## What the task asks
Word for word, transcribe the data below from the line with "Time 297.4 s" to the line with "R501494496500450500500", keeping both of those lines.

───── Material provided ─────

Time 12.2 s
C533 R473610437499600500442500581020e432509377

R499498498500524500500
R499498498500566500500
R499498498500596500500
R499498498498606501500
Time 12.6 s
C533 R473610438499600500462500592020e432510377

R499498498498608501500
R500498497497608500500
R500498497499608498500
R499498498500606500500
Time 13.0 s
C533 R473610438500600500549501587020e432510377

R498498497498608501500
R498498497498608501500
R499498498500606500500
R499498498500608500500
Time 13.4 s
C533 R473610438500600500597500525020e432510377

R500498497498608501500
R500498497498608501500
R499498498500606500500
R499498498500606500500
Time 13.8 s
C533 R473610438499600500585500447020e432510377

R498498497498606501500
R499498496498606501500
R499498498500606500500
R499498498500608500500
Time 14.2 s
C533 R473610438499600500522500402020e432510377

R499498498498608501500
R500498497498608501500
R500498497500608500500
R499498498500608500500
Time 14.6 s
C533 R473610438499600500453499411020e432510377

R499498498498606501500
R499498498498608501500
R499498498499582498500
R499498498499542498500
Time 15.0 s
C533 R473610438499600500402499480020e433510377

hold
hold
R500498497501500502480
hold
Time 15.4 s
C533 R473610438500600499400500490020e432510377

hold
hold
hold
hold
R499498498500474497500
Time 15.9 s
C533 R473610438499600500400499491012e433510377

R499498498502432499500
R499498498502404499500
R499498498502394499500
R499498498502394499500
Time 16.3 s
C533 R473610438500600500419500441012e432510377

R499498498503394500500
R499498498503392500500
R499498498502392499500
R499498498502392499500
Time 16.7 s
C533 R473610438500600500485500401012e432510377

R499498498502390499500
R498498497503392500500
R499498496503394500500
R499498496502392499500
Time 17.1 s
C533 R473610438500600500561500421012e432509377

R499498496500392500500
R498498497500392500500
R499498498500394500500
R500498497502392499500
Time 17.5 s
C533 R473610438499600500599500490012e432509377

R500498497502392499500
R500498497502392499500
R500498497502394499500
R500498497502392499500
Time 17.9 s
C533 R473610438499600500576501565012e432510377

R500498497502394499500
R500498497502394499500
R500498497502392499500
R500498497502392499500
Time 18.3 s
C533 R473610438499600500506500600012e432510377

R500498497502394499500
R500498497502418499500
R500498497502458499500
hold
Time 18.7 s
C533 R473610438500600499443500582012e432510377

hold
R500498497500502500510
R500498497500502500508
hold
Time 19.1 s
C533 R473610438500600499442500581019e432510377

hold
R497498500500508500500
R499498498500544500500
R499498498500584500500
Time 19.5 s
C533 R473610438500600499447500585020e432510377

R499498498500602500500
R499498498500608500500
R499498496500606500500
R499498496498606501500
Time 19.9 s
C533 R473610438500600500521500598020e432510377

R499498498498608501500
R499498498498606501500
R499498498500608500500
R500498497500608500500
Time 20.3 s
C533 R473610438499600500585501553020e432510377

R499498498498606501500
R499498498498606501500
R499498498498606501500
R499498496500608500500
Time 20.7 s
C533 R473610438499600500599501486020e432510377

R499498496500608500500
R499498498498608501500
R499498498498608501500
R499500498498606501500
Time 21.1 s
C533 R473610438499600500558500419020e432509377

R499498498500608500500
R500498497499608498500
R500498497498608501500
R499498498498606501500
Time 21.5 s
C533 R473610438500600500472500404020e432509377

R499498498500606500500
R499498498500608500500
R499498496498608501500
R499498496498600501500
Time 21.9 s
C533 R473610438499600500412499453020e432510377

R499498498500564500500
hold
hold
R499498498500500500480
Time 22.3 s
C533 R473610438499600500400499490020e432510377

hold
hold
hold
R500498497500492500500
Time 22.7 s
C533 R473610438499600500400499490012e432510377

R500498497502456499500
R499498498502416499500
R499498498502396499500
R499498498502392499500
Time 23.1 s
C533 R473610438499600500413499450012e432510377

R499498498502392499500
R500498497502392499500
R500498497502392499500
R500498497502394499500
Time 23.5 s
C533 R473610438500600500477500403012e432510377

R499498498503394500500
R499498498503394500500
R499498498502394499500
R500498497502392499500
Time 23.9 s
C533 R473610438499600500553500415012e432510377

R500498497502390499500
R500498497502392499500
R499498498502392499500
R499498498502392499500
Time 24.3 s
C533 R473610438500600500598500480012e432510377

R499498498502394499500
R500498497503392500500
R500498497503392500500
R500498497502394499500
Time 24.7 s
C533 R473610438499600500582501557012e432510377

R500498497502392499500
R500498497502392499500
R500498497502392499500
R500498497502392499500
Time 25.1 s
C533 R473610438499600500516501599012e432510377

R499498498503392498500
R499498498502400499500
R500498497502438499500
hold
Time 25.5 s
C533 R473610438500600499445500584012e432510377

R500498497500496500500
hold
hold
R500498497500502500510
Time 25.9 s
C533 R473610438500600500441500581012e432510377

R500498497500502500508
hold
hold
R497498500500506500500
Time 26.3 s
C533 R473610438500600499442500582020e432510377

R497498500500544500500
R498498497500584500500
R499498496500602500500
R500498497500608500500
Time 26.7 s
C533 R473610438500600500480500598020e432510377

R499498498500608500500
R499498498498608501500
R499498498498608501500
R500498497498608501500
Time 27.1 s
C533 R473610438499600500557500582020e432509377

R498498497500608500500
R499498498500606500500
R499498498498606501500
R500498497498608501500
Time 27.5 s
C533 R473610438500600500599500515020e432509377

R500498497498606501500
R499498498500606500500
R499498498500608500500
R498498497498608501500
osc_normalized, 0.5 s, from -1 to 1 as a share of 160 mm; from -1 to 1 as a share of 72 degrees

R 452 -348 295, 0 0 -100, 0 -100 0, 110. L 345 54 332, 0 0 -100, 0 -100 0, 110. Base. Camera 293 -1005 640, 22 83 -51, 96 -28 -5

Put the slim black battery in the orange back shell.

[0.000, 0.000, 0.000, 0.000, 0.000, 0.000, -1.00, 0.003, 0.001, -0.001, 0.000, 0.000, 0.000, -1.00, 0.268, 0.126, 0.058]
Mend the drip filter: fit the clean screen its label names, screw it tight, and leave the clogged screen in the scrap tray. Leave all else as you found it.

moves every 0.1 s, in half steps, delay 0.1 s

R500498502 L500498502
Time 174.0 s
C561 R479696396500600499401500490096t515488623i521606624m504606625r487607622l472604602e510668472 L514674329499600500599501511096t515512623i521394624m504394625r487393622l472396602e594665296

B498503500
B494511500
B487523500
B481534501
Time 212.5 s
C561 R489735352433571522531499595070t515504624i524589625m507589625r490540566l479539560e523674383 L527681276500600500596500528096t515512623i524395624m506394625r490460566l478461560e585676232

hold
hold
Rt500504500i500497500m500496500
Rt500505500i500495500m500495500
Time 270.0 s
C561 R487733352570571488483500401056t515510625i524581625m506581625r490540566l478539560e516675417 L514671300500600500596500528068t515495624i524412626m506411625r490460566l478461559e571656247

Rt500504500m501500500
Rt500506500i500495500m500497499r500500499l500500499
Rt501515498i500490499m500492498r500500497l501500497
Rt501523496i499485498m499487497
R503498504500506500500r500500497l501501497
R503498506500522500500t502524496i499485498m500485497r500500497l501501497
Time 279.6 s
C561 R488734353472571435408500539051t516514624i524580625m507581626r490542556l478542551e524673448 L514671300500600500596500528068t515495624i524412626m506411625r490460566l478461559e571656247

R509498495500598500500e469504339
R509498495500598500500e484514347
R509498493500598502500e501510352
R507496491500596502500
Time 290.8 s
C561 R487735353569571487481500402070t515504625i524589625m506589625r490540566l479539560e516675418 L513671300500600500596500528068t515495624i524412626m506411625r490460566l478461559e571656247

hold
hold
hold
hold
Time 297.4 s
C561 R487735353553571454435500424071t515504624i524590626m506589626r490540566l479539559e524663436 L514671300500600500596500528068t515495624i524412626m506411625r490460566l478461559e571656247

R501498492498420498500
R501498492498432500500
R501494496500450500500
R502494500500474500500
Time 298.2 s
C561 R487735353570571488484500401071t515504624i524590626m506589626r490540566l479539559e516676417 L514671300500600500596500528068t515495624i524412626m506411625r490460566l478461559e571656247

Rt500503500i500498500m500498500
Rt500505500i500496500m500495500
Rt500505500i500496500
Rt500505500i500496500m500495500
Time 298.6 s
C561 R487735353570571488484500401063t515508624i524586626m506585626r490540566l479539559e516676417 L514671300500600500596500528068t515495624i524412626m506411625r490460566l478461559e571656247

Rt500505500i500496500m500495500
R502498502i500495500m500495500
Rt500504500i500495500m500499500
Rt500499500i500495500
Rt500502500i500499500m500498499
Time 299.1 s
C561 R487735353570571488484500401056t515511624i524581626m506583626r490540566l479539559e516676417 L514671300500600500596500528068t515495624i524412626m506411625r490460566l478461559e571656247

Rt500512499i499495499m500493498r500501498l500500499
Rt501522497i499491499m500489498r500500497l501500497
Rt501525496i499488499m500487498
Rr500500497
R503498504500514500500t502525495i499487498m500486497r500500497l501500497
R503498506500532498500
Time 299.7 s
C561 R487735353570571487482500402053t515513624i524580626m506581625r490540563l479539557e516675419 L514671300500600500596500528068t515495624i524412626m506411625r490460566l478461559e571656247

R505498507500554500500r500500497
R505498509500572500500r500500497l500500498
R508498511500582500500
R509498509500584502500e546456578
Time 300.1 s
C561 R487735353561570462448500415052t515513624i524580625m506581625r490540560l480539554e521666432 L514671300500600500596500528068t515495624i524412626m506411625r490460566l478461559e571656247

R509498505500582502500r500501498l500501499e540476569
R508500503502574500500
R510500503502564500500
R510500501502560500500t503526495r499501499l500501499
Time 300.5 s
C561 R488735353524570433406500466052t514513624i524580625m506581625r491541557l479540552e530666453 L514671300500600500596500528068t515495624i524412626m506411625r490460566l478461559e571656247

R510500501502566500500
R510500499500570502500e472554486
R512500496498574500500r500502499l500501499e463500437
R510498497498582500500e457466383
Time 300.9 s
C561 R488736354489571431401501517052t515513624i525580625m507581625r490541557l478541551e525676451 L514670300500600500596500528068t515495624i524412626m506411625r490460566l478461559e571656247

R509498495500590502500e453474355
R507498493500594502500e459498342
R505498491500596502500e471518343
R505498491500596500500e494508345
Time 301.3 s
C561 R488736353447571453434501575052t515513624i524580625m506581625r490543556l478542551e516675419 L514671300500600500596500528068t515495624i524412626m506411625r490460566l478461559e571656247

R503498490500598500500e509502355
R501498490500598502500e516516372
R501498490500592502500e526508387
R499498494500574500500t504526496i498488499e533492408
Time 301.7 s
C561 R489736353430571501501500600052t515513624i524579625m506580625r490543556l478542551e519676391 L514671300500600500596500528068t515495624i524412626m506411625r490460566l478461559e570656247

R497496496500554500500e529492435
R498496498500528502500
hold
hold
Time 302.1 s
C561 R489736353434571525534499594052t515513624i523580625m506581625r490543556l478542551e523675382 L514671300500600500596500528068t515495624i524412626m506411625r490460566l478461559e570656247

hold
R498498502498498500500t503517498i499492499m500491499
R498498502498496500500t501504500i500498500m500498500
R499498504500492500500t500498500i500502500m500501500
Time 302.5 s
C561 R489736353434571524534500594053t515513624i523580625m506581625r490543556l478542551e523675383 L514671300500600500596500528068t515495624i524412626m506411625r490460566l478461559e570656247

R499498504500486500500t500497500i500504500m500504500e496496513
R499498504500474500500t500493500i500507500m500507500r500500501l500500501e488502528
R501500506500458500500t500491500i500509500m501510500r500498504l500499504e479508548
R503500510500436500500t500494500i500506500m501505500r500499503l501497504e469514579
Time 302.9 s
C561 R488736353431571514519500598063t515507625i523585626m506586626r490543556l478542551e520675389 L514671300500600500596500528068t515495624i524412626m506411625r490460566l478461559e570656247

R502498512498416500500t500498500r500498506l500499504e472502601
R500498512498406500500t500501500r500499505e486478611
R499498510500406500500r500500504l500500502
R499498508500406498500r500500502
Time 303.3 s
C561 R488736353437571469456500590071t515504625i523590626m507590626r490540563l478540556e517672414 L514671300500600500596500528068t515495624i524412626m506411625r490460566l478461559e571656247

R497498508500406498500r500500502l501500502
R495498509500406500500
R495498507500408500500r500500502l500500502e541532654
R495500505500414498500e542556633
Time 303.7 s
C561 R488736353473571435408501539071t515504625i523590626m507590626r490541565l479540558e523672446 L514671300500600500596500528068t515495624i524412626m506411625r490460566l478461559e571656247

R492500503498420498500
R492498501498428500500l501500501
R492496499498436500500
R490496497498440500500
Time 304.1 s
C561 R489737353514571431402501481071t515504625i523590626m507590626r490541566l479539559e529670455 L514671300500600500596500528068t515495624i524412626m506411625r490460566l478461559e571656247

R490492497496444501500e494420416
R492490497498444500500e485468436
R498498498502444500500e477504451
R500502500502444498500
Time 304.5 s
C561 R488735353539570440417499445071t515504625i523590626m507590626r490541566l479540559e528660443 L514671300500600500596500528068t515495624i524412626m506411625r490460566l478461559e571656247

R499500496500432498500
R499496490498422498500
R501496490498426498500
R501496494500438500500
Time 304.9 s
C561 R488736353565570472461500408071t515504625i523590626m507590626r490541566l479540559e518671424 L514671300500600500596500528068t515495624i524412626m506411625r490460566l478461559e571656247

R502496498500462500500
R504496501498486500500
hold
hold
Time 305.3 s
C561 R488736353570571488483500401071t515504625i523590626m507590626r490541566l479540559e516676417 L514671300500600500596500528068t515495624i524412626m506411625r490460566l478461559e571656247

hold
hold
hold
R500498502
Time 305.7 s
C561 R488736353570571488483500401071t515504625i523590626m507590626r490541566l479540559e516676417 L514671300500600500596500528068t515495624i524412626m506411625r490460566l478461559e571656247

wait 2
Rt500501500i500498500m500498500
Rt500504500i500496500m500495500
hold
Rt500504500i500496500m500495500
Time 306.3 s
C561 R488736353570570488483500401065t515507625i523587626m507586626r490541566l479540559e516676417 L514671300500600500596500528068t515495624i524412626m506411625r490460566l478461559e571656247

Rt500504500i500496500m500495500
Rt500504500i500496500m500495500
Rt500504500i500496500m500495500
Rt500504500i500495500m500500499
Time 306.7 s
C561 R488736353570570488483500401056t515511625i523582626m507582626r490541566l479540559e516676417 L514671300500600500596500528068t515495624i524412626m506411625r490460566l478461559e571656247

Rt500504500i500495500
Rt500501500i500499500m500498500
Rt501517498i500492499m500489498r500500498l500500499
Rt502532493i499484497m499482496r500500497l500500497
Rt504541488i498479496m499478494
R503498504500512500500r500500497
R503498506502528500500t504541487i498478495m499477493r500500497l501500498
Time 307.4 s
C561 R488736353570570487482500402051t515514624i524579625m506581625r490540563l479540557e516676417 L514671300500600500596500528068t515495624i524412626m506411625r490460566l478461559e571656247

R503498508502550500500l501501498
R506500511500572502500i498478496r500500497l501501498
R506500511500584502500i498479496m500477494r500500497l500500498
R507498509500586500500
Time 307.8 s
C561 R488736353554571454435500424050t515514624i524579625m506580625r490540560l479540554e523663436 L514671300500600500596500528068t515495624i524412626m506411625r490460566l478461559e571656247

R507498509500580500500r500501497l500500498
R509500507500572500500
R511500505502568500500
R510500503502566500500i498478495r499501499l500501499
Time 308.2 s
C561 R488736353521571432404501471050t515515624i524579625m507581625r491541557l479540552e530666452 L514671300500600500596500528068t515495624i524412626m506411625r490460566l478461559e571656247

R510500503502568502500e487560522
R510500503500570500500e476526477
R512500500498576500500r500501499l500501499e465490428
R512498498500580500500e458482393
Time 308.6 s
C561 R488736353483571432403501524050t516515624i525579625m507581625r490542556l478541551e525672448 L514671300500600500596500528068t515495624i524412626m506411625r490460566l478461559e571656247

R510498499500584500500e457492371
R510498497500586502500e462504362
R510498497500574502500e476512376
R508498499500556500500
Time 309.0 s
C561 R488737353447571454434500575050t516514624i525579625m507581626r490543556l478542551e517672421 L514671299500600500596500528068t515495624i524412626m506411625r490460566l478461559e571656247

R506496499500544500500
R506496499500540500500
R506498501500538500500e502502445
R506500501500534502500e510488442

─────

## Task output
Time 297.4 s
C561 R487735353553571454435500424071t515504624i524590626m506589626r490540566l479539559e524663436 L514671300500600500596500528068t515495624i524412626m506411625r490460566l478461559e571656247

R501498492498420498500
R501498492498432500500
R501494496500450500500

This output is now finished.